Monday, September 30, 2013

Term Limts and Balance the Budget!

Weekly Opinion Editorial

by Steve Fair

     The federal government of the United States operates on an annual budget that runs from October 1st to September 30th.  Each year, Congress (both chambers) authorize/budget each department or government agency to spend a specific amount of money and then the President signs the budget. 

     The Budget Act of 1921 requires the President submit his ‘Budget Proposal’ to Congress by the first Monday in February.  President Obama has only met that deadline once – in 2010.  This year he was sixty five (65) days late. 

     With much and often heated debate, both chambers of Congress hack away at the president’s Budget Proposal to come up with its own version, known as the Budget Resolution. Like any other piece of legislation, the House and Senate versions of the Budget Resolution have to match.  Roughly one-third of the spending in the federal budget is “discretionary” spending, meaning it is optional. Just for your information, spending for Social Security and Medicare is referred to as “mandatory” spending. 
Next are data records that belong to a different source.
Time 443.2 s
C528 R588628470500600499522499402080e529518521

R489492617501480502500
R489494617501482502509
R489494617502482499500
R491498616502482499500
     In recent history Congress has not been able to agree on a budget by September 30th so they have been forced to pass a ‘continuing resolution’ to fund government until the budget is hammered out.  A ‘continuing resolution’ simply means that government will run as usual until the budget is completed. 
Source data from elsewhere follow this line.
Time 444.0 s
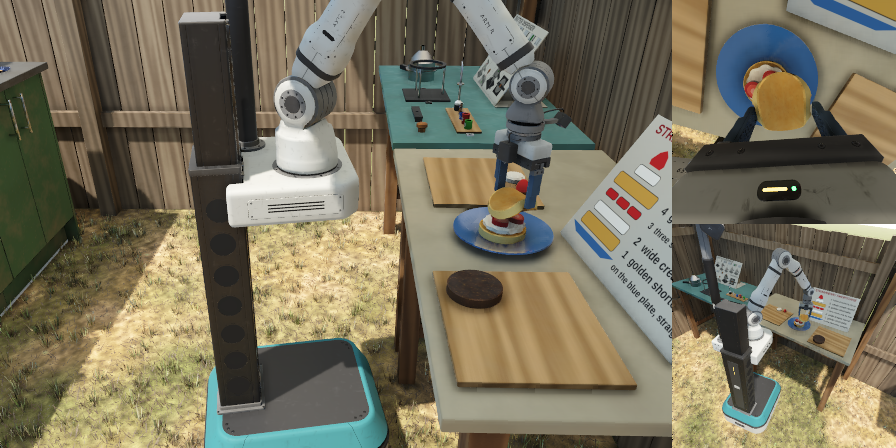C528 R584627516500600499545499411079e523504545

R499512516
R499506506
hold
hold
     No doubt you have read or heard about the 2014 budget and the funding/defunding of the Affordable Care Act- aka Obama Care.  House Republicans want to delay funding the controversial program and keep the existing government running.  Senate Democrats has taken the stance they will not compromise.  The Ds have said either pass the bloated, wasteful budget with Obama Care intact or they will shut the government down.  Three observations:

     First, the 2014 budget has a huge amount of wasteful spending in it and it is not limited to just the ACA.  The problem is government spending as a whole.  Lawmakers should be trying to identify waste in ALL the budget and eliminate it.  That is a more permanent solution than passing CRs.  In fact, the CR agreement the US House has proposed violates the Budget Control Act and funds the federal government at a higher rate than last year. 

     Second, registered Democrats and Independents should be as concerned about the government spending problem as Republicans.  Our current federal government spending trajectory is not sustainable.  America is broke.  When the economy collapses because America can’t pay her bills, it will impact everyone regardless of political affiliation.   
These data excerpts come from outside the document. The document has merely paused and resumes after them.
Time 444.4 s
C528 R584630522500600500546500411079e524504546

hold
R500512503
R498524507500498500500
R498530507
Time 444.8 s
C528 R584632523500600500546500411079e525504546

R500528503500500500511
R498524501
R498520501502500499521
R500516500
     Finally, what’s the harm in delaying implementation of the Affordable Care Act for a year?  It’s clear that a majority of Americans do not approve of the takeover of healthcare by the federal government and oppose it.  The most frequently asked question on the website for the ACA is; “How can I be exempted from the ACA?”   A majority of the states have refused to set up health care exchanges, so that proves the ACA is a not a popular program.  By delaying it allows government to work out some of the kinks in the law.   

     What is the long term solution to our budget woes?  Two amendments to the U.S. Constitution would help.  The first is a ‘balanced budget’ amendment.  Congress and the President must be forced to spend no more revenue that what is collected.  No family can spend more than they make and prosper long-term.  The federal government violates that simple common sense principle each and every year.  All U.S. States except Vermont have a balanced budget amendment.  If it’s good enough for the states, it’s good enough for the feds.  We can't expect our elected officials to show discipline in spending our money.  They have proven time and time again they don't understand simple economics.
     The second amendment is for term limits (12 years) for members of Congress (unless they are serving prison terms).  Our founding fathers never meant for elected officials to be career politicians, but the political ‘industry’ (lobbyists/consultants/policy hacks/big donors/elected officials) has become one of the most corrupt and incestuous businesses in the country.  Incumbents win over 95% of the time, so it's hard to get 'new blood' elected.  It's time to send the career politicians home to get a real job and to live in the real world.